Today, Earthworks announced that over 100 jewelers, representing more than $6 billion in annual sales, have pledged to support protection for Alaska’s Bristol Bay from the proposed Pebble Mine. This is the first time that such a large number of jewelers, including Tiffany & Co., Ben Bridge, Helzberg Diamonds, Birks and Mayors and independent jewelers have taken a position on a specific place or mine.

The jewelers, in letters to the EPA or by signing the Bristol Bay Protection Pledge, cite the danger posed by what would be the largest open pit mine in North America to the world’s largest wild salmon fishery.
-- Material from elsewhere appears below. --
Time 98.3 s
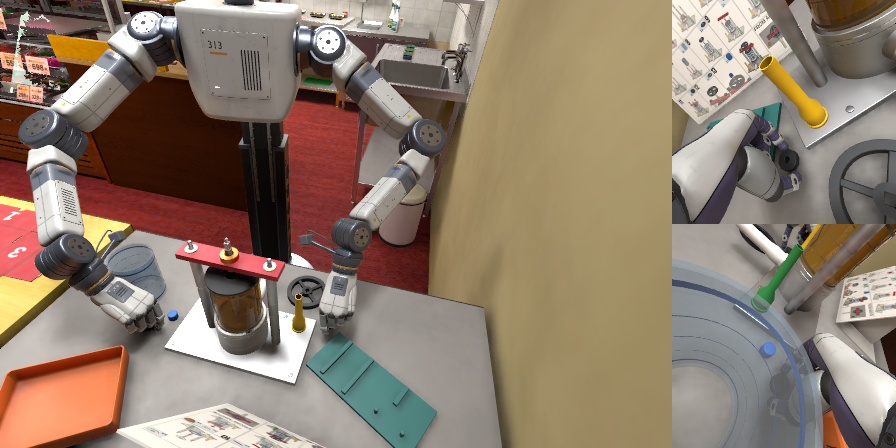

The gold and copper mine, a project of Anglo American PLC of London and Northern Dynasty Minerals Ltd of Canada, would dispose of billions of tons of toxic mine waste within the watershed as detailed in the Environmental Protection Agency's Draft Impact Assessment and reported in Mother Jones on May 29th, 2013.

“When a foreign mining company lobbies Washington for permission to dig the largest open pit mine in North America in the middle of one of Alaska’s most ecologically sensitive areas, it is clearly time for the White House to say 'no,'” said Brian Leber, President of Leber Jeweler Inc., and a third generation jeweler. “The EPA has the authority to prevent this travesty, but they need to act now.”
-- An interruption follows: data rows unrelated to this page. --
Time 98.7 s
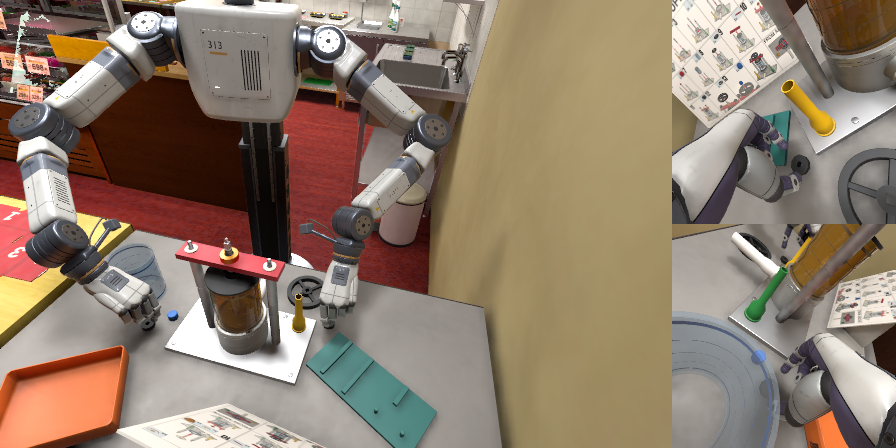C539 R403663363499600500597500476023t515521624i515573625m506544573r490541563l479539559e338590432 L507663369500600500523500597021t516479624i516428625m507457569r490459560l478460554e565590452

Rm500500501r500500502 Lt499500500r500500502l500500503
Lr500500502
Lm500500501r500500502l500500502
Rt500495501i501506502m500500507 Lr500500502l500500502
Jewelry demand accounts for more than 65% of annual mined production of gold. The proposed Pebble Mine contains the world’s largest undeveloped gold deposit, according to the mining companies.

“The American public doesn’t want to see the gold jewelry they buy come at the expense of the world’s greatest wild salmon fishery,” said Bonnie Gestring of Earthworks, a nonprofit conservation organization. “We commend the jewelers for their principled position.”
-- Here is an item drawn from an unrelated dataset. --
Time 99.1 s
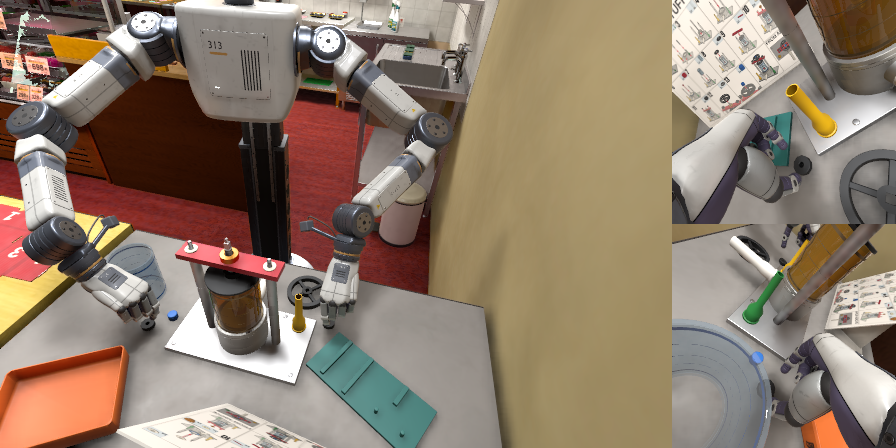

Jewelers have also joined commercial fishermen, Alaska Native Tribes, investors, supermarkets, and sportsmen in calling on the EPA to protect Bristol Bay by invoking section 404c of the Clean Water Act to restrict the dumping of mine waste in streams and wetlands that drain into the bay. The EPA’s own draft impact statement, released earlier this year and open for comment through June 30th, finds that 90 miles of streams could be blocked or eliminated, another 34 miles harmed by reduced stream flow, and 4,800 acres of wetlands destroyed under normal operation of the mine.

“Pacific Northwest wild salmon are practically gone, and the jobs that depended on them are gone, too,” said Christina Miller, director of Ethical Metalsmiths. “EPA knows Bristol Bay is headed down the same road if they allow the Pebble Mine to move ahead. That’s why our member jewelers urge the EPA to keep toxic mine waste out of Bristol Bay’s waters.”

The fishery provides 14,000 jobs for hard-working fishermen, and a recent study by the University of Alaska’s Institute for Social and Economic Research valued the economic impact of the fishery at $1.5 billion annually.